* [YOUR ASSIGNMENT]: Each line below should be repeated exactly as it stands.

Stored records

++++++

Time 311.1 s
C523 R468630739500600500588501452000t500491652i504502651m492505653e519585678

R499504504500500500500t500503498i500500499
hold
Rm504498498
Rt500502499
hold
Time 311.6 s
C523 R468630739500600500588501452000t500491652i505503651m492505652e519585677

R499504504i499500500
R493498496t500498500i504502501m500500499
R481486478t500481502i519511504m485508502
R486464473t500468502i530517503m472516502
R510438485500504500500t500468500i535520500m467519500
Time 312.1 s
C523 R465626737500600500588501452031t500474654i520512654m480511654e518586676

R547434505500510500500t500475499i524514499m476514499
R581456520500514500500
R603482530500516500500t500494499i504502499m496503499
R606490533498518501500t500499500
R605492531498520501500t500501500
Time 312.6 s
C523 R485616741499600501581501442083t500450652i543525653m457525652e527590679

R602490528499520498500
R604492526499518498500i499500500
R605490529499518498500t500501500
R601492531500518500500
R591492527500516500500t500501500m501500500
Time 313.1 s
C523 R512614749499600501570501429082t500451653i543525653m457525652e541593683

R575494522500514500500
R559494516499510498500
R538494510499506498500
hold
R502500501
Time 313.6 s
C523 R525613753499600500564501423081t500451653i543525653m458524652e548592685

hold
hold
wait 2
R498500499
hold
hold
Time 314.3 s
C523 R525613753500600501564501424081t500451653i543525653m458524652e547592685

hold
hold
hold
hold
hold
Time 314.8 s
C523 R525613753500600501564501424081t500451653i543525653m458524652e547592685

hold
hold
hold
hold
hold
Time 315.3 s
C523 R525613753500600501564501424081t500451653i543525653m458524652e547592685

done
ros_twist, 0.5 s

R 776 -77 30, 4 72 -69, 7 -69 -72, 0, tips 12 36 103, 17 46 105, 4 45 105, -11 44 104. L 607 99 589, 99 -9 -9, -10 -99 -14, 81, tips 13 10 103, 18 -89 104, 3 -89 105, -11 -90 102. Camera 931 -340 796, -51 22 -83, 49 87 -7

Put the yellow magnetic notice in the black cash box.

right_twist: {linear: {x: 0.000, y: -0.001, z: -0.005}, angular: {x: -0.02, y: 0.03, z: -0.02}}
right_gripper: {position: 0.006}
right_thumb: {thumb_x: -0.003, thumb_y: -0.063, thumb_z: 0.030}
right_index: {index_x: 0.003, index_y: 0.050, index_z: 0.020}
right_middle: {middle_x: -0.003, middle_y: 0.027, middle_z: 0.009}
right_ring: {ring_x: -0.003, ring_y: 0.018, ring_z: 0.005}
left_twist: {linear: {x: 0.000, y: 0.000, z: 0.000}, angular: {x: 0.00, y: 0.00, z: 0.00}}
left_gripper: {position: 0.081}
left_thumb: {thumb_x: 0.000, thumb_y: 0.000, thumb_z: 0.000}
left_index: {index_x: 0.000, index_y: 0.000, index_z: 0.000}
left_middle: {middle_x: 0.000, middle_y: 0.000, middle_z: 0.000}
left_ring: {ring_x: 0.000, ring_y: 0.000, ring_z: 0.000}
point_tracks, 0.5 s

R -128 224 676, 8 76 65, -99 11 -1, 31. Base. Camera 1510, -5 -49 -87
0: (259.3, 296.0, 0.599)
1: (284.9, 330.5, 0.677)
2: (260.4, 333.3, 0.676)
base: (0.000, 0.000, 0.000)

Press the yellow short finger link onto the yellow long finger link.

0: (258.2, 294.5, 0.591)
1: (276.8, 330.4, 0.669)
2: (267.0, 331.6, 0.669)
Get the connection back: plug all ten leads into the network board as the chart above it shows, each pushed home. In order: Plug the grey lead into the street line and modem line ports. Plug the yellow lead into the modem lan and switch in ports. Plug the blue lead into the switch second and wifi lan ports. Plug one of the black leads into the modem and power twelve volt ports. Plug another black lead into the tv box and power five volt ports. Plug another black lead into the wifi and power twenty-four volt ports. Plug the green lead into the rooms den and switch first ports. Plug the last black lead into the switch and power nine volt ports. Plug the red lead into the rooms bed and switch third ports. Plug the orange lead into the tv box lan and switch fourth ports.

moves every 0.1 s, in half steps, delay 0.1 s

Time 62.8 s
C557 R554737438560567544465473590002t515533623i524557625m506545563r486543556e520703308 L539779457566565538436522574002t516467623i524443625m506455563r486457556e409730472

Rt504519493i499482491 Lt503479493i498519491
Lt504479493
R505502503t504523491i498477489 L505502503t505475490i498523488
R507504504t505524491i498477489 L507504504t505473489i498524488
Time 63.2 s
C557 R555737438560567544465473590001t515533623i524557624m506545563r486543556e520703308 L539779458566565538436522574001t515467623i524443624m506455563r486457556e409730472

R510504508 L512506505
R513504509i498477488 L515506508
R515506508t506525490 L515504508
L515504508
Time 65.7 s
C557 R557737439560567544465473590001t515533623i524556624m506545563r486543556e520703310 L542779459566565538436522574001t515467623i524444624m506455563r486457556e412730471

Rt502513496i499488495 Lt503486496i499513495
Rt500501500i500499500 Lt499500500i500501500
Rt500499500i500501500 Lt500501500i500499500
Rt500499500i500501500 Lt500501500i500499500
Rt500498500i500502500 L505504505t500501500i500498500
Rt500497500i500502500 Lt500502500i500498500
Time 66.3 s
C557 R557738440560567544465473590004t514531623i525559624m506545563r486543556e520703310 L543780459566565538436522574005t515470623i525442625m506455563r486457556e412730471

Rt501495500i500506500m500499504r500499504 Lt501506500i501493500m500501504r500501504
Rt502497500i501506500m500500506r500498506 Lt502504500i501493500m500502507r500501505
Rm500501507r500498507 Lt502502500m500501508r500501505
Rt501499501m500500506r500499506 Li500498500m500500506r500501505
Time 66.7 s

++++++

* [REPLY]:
Time 311.1 s
C523 R468630739500600500588501452000t500491652i504502651m492505653e519585678

R499504504500500500500t500503498i500500499
hold
Rm504498498
Rt500502499
hold
Time 311.6 s
C523 R468630739500600500588501452000t500491652i505503651m492505652e519585677

R499504504i499500500
R493498496t500498500i504502501m500500499
R481486478t500481502i519511504m485508502
R486464473t500468502i530517503m472516502
R510438485500504500500t500468500i535520500m467519500
Time 312.1 s
C523 R465626737500600500588501452031t500474654i520512654m480511654e518586676

R547434505500510500500t500475499i524514499m476514499
R581456520500514500500
R603482530500516500500t500494499i504502499m496503499
R606490533498518501500t500499500
R605492531498520501500t500501500
Time 312.6 s
C523 R485616741499600501581501442083t500450652i543525653m457525652e527590679

R602490528499520498500
R604492526499518498500i499500500
R605490529499518498500t500501500
R601492531500518500500
R591492527500516500500t500501500m501500500
Time 313.1 s
C523 R512614749499600501570501429082t500451653i543525653m457525652e541593683

R575494522500514500500
R559494516499510498500
R538494510499506498500
hold
R502500501
Time 313.6 s
C523 R525613753499600500564501423081t500451653i543525653m458524652e548592685

hold
hold
wait 2
R498500499
hold
hold
Time 314.3 s
C523 R525613753500600501564501424081t500451653i543525653m458524652e547592685

hold
hold
hold
hold
hold
Time 314.8 s
C523 R525613753500600501564501424081t500451653i543525653m458524652e547592685

hold
hold
hold
hold
hold
Time 315.3 s
C523 R525613753500600501564501424081t500451653i543525653m458524652e547592685

done
ros_twist, 0.5 s

R 776 -77 30, 4 72 -69, 7 -69 -72, 0, tips 12 36 103, 17 46 105, 4 45 105, -11 44 104. L 607 99 589, 99 -9 -9, -10 -99 -14, 81, tips 13 10 103, 18 -89 104, 3 -89 105, -11 -90 102. Camera 931 -340 796, -51 22 -83, 49 87 -7

Put the yellow magnetic notice in the black cash box.

right_twist: {linear: {x: 0.000, y: -0.001, z: -0.005}, angular: {x: -0.02, y: 0.03, z: -0.02}}
right_gripper: {position: 0.006}
right_thumb: {thumb_x: -0.003, thumb_y: -0.063, thumb_z: 0.030}
right_index: {index_x: 0.003, index_y: 0.050, index_z: 0.020}
right_middle: {middle_x: -0.003, middle_y: 0.027, middle_z: 0.009}
right_ring: {ring_x: -0.003, ring_y: 0.018, ring_z: 0.005}
left_twist: {linear: {x: 0.000, y: 0.000, z: 0.000}, angular: {x: 0.00, y: 0.00, z: 0.00}}
left_gripper: {position: 0.081}
left_thumb: {thumb_x: 0.000, thumb_y: 0.000, thumb_z: 0.000}
left_index: {index_x: 0.000, index_y: 0.000, index_z: 0.000}
left_middle: {middle_x: 0.000, middle_y: 0.000, middle_z: 0.000}
left_ring: {ring_x: 0.000, ring_y: 0.000, ring_z: 0.000}
point_tracks, 0.5 s

R -128 224 676, 8 76 65, -99 11 -1, 31. Base. Camera 1510, -5 -49 -87
0: (259.3, 296.0, 0.599)
1: (284.9, 330.5, 0.677)
2: (260.4, 333.3, 0.676)
base: (0.000, 0.000, 0.000)

Press the yellow short finger link onto the yellow long finger link.

0: (258.2, 294.5, 0.591)
1: (276.8, 330.4, 0.669)
2: (267.0, 331.6, 0.669)
Get the connection back: plug all ten leads into the network board as the chart above it shows, each pushed home. In order: Plug the grey lead into the street line and modem line ports. Plug the yellow lead into the modem lan and switch in ports. Plug the blue lead into the switch second and wifi lan ports. Plug one of the black leads into the modem and power twelve volt ports. Plug another black lead into the tv box and power five volt ports. Plug another black lead into the wifi and power twenty-four volt ports. Plug the green lead into the rooms den and switch first ports. Plug the last black lead into the switch and power nine volt ports. Plug the red lead into the rooms bed and switch third ports. Plug the orange lead into the tv box lan and switch fourth ports.

moves every 0.1 s, in half steps, delay 0.1 s

Time 62.8 s
C557 R554737438560567544465473590002t515533623i524557625m506545563r486543556e520703308 L539779457566565538436522574002t516467623i524443625m506455563r486457556e409730472

Rt504519493i499482491 Lt503479493i498519491
Lt504479493
R505502503t504523491i498477489 L505502503t505475490i498523488
R507504504t505524491i498477489 L507504504t505473489i498524488
Time 63.2 s
C557 R555737438560567544465473590001t515533623i524557624m506545563r486543556e520703308 L539779458566565538436522574001t515467623i524443624m506455563r486457556e409730472

R510504508 L512506505
R513504509i498477488 L515506508
R515506508t506525490 L515504508
L515504508
Time 65.7 s
C557 R557737439560567544465473590001t515533623i524556624m506545563r486543556e520703310 L542779459566565538436522574001t515467623i524444624m506455563r486457556e412730471

Rt502513496i499488495 Lt503486496i499513495
Rt500501500i500499500 Lt499500500i500501500
Rt500499500i500501500 Lt500501500i500499500
Rt500499500i500501500 Lt500501500i500499500
Rt500498500i500502500 L505504505t500501500i500498500
Rt500497500i500502500 Lt500502500i500498500
Time 66.3 s
C557 R557738440560567544465473590004t514531623i525559624m506545563r486543556e520703310 L543780459566565538436522574005t515470623i525442625m506455563r486457556e412730471

Rt501495500i500506500m500499504r500499504 Lt501506500i501493500m500501504r500501504
Rt502497500i501506500m500500506r500498506 Lt502504500i501493500m500502507r500501505
Rm500501507r500498507 Lt502502500m500501508r500501505
Rt501499501m500500506r500499506 Li500498500m500500506r500501505
Time 66.7 s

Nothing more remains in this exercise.